HYPERREALISM
Denis Peterson pioneered a new school of painting that he termed Hyperrealism. Hyperreal paintings challenge the viewer to distinguish between perception and illusion.
Hyperrealism confronts reality and imagination as a confluence of the obvious and the implied. The boundaries of reality in Peterson's paintings can be confounding as surrogate effigies – often crossing the thin boundary lines of our visual acuities and causing self doubt as to our questionable misperceptions and observational assumptions. Ultimately, they lead us to question the fallible spectrum of the limited human eye and its fractured optical perceptions.

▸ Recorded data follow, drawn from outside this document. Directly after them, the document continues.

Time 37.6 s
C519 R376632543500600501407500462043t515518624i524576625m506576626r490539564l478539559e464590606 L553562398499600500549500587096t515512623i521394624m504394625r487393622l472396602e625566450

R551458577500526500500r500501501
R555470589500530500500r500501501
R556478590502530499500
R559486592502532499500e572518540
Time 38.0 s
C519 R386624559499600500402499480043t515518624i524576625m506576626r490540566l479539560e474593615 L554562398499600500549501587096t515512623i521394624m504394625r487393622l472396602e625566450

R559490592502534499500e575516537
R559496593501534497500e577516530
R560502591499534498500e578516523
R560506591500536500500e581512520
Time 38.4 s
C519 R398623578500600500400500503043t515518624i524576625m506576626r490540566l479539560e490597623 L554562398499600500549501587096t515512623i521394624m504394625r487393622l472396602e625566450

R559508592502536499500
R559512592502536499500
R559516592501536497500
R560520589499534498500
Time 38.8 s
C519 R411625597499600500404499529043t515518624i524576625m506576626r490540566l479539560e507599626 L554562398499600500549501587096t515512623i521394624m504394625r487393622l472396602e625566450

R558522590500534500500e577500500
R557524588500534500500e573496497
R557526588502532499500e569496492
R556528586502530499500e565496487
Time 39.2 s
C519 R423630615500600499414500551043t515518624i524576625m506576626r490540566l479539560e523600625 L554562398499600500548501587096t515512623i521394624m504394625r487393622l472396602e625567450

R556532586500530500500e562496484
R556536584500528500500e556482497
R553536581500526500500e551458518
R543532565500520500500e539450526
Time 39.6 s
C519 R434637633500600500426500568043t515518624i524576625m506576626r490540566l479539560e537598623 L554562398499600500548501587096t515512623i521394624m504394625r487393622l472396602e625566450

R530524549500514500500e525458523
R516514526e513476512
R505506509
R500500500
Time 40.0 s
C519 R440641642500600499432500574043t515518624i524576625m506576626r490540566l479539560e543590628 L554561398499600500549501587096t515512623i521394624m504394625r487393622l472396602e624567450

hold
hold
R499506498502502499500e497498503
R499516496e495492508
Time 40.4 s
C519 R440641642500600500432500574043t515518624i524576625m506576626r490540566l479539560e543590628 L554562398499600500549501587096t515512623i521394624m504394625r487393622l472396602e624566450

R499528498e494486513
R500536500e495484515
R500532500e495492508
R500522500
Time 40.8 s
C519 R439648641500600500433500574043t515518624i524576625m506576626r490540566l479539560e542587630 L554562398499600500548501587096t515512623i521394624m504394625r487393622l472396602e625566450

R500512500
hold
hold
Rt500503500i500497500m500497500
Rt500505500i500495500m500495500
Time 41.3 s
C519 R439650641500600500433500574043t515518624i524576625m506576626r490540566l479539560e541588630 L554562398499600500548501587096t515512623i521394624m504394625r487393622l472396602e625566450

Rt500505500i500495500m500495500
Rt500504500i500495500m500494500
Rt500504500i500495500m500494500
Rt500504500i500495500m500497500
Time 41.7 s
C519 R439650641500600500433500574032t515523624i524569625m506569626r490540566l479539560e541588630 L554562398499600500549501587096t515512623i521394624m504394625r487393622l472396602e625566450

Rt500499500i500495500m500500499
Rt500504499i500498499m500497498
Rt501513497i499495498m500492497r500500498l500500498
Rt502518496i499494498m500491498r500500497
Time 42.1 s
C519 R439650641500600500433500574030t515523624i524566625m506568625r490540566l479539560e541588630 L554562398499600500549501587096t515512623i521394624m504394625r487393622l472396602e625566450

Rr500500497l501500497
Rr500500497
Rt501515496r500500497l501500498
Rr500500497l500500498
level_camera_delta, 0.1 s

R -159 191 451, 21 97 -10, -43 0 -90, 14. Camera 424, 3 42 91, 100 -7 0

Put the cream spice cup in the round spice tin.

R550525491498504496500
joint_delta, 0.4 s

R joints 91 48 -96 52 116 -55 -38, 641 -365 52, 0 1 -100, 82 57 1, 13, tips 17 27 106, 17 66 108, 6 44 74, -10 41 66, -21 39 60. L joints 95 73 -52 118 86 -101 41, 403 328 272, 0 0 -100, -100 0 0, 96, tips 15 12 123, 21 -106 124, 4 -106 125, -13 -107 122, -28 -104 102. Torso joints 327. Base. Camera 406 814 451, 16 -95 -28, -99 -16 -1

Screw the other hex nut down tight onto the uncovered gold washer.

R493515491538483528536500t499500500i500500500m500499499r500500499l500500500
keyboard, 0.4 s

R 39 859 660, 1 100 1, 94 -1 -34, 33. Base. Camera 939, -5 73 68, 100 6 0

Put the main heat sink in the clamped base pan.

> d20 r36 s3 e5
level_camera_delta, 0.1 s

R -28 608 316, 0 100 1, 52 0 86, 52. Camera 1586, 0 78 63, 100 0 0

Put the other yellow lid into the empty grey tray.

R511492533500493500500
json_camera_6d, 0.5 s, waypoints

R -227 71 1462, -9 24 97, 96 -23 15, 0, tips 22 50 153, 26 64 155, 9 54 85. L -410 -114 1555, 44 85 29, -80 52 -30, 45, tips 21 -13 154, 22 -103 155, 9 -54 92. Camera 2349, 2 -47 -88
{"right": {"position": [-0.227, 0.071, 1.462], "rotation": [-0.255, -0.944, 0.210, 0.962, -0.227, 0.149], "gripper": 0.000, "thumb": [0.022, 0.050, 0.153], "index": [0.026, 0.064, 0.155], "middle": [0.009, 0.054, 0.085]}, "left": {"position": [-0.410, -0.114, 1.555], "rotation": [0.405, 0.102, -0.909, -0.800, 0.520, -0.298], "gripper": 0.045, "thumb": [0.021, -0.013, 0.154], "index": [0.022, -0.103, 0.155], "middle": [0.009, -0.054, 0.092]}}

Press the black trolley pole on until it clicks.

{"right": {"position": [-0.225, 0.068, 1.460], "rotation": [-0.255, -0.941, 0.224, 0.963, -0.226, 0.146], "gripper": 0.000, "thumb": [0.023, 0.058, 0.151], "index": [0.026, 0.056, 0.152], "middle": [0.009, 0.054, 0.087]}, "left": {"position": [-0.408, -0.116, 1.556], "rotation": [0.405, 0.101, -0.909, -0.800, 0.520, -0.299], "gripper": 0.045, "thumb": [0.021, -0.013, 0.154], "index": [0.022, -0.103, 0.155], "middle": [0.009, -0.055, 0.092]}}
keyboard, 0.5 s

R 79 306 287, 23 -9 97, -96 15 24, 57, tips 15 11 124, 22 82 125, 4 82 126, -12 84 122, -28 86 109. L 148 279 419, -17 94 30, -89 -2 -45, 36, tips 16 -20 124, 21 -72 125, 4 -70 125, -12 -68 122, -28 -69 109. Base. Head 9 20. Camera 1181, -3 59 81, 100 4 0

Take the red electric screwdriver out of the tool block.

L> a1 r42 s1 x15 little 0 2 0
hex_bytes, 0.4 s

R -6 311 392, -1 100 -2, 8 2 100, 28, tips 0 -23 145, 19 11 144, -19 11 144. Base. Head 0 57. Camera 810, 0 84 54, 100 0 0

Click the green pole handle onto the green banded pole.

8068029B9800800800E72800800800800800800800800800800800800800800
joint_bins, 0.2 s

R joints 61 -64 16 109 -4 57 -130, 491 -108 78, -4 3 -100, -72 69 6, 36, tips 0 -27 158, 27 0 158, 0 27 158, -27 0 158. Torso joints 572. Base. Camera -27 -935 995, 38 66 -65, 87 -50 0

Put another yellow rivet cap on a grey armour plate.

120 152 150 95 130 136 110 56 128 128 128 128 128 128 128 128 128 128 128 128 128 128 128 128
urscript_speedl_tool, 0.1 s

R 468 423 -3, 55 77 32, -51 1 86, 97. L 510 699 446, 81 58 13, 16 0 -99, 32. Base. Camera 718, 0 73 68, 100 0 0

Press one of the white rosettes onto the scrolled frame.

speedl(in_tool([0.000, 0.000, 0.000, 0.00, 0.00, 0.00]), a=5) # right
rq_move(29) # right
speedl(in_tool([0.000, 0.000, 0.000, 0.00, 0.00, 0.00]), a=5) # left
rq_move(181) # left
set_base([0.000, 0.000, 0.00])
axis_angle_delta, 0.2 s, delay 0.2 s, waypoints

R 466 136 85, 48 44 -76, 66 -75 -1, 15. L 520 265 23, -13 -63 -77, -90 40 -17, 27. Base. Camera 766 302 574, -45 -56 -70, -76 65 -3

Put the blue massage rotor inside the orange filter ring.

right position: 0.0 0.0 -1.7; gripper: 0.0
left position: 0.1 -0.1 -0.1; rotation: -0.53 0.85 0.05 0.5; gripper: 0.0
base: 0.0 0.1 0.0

As a counter culture school of painting, Hyperrealism incorporates an existential frame of reference that leaves little room for visual interpretation, and as such, effectively calls for a visceral response. Not unlike Impressionism, it questions the framework of one's trained powers of observation. It presents an altered state of reality through a meticulously crafted illusion, a quizzical juxtaposition of palpable visual tension and the more formalistic conventions of traditional painting. It leaves little room for imposing one’s altered sense of reality.
His provocative hyperrealist depictions further relate to the political and cultural deviations of societal decadence, its enigmatic imagery, and the aftermath of its tragic, ideological and insane consequences. Thematically, his paintings confront the corrupted human condition as a phenomenological medium that bears witness to historical evidence of the grotesque mistreatment of human beings in a convincing illusion of reality or hyperreality.
They bring the viewer into a new and profound vision of humanity through art.